Queer As Folk recap: Season Four, Episode Ten
(original air date 20 June 2004)

THIS WEEK'S QAF FAQ:

  1. What the hell is Ben's problem?
    I could speculate, but I'm too bored.
  2. What the hell is Lindsay's problem?
    I could speculate, but I'm too disgusted.
  3. What the hell is this show's problem?
    I could speculate, but I guess I'll just recap it instead.

Brian's loft — Justin and Brian are trying to get it on. "Trying" is the operative word: it seems Brian's still not fully functional. That's just so wrong.

Brian keeps having flashbacks to his surgery and the blood and the dismemberment. All I can do is sigh, because that's what I've been doing ever since this storyline became a cancer on my brain.

Ben and Michael's apartment — Hunter wants some new jeans, and to eat pizza and see a movie, so he and his two daddies plan a trip to the mall. Then Ben's little fan boy, Anthony, calls -- he wants to see Ben again. Hunter teases Ben about it, and of course Ben gets all defensive, which doesn't seem even a little bit suspicious.

A hotel room — The quarterback (Drew whoever) and the tight end (Emmett) are going at it. Em still seems to be enjoying it, so I'm fine, but I really would rather not see quite so much of Drew.

Emmett wants to know whether Drew's wife knows whether he's a ... a what? says Drew. He explains that he's not a fag, because he can throw a ball and he's not a sissy and he has no idea how to coordinate colors. He goes on and on about fags and how little he has in common with them.

Drew: "Name one fag every kid wants to grow up to be."
Emmett: "Harvey Fierstein?"

The funny part is that Drew chuckles like he actually knows who that is. But he explains that he only likes to fuck guys; he doesn't want to kiss them or love them or even know them, so it's all just fun and games and Emmett's lucky he gets to play. He tells Em not to tell anyone; Em's reply is, "Who'd believe me if I told 'em?"

Extreme nausea, phase one: The gallery — Sam is flirting with an interviewer. Lindsay is jealous but pretends she's not. Sam doesn't like being ignored because it almost never happens to him. Oh? Funny: I think I could probably ignore you for the rest of my life without even trying.

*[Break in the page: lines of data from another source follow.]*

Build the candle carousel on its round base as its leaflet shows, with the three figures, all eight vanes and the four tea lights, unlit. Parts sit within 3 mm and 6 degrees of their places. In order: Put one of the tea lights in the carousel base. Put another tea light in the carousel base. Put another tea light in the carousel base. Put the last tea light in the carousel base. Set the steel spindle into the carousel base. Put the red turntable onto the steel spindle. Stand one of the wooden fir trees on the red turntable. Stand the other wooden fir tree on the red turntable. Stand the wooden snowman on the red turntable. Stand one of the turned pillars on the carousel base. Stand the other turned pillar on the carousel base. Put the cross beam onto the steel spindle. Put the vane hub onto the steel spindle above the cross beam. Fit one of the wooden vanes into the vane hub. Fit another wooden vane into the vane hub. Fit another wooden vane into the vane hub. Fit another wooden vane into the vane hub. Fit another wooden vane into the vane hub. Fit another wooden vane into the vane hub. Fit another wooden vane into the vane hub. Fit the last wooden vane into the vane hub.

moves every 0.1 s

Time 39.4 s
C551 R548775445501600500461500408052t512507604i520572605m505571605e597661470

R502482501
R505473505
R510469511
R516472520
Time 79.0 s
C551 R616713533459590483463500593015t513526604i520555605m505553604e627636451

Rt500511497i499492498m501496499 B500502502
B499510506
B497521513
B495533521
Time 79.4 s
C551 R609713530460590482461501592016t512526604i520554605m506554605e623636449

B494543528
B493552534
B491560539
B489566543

Kinnetik — Brian's doing his thing, with two phones going at once, stroking everyone's ego in that way that only he can. Ted shuffles in; he's impressed and is starting to want to be just like Brian when he grows up.

Brian likes Ted's new self-confidence. I do too: that and his sobriety. Brian's assistant tells the boys that they need to find an athlete for the Brown Athletics campaign. I have absolutely no idea where that might be leading.

Red Cape Comics — Michael's whining about Ben's lack of interest in sex and Justin's whining about Brian's lack of... umm, ability to do anything about his interest. Michael suggests they go to Chinatown to get some magic herbs. Pittsburgh has a Chinatown? Hmm. I didn't know that, and I kinda doubt it's very impressive, but I don't care, because of course we'll get to see a glimpse of Toronto's Chinatown instead, which is really pretty great. And huge.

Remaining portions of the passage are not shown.